It also means scaling up frequencies significantly using dynamic logic.

Which shares many qualities with STI's Cell.

As I, and a few others, stated a few years back when there was all the debate over Cell and how different it is than any architecture at that time (~2001), Cell is an embodiment of tomorrow's architecture: It's heavily biased towards computation/floating point preformance and bandwith. It's network aware aspects are also over-the-horizon but reflect upon how the future's computing enviroment (be them intersystem, or intrasystem and local, or intrasystem and nonlocal) will be. Today's current PC paradigm needs to die and it needs to die hard - if it isn't obvious to you already. And untill the unlikely events happen, as stated in that thread, about the merger of a CPU-esque and GPU-esque company, like it or not, STI and Sony is the only game in town... and they have a 4 year, several billion dollar headstart.

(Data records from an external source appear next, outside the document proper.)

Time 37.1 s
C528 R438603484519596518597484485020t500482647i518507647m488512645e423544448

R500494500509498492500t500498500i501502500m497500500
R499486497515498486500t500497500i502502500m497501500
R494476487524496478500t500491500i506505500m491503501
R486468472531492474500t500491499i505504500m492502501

I don't intend to gloat, but I don't think I was wrong in my arguments with Joe and Dave. In fact, I can't help but feel that what we're debating, what the 3D Forum is debating and what we're begging to see is exactly what we stated - be that the DX10/PC's inherient architectural inferiorities or the bound resting almost solely on computational resources. IMHO, the whole concept and architecture underlying a PC needs to evolve or it will die - and that will be one hard task at hand with the politic and corperate barriers.

Gubbi · May 17, 2004

Almost all the innovation associated with CELL is in software. How to slice and dice a problem so that it can be distributed across an array of processors, both code and data.

Also, I don't think it's fair to compare CELL to traditional processors, CELL is alot less general purpose than both Opteron, P4 or PPC 970. Single thread performance is going to be a bitch to achieve on CELL.

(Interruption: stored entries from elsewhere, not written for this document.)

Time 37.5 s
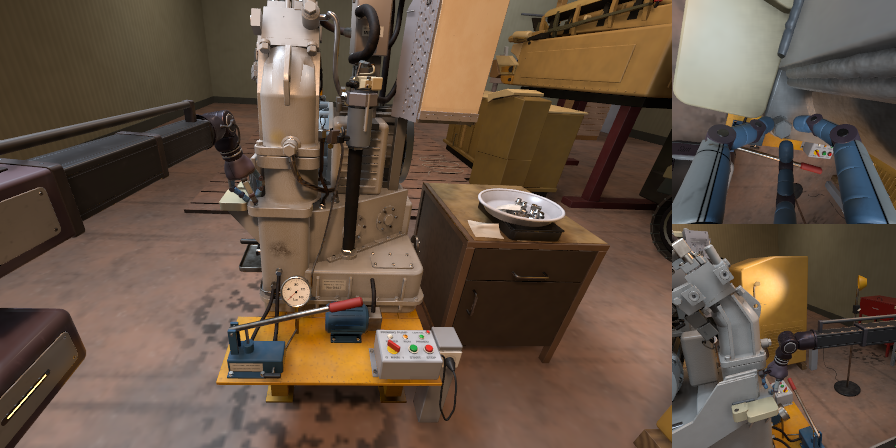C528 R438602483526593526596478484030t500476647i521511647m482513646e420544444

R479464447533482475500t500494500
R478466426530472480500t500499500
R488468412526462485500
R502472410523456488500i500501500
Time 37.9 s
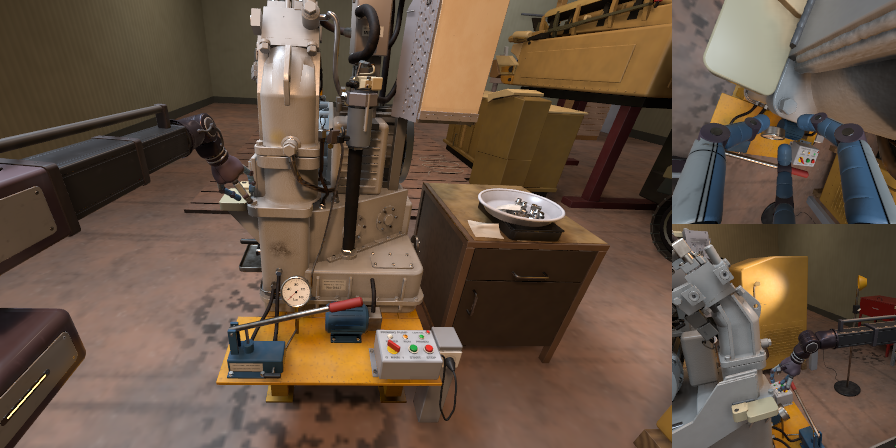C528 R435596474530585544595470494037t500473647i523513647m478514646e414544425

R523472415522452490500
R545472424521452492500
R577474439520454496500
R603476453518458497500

This also means there's a very real risk of reducing it to niche markets such as rendering or signal processing in general.

Calling CELL a network processor is SONY putting a positive spin on the fact that the memory subsystem is a packet switched network, which means fine grain memory arbitration is going to COST.

Everything depends on the toolchain and if SONY and IBM can get it up to snuff on time. CELL isn't very good as a general purpose CPU, and it won't do as well as dedicated graphics processors on rendering either. What it does do is put an awful lot of execution units at the programmer's (or compiler's) disposal.

Cheers
Gubbi

MfA · May 17, 2004

Microsoft can only bloat the same old programs we have been using for a decade so much ... it is general purpose processors which are only suited for niche applications. They are either way overpowered for what they are running (desktop applications) or hugely inefficient (games and multimedia).

Panajev2001a · May 17, 2004

The reason we call it a Network processor is for the nature of the Apulet itself and how that gears to natural distributed processing over any network.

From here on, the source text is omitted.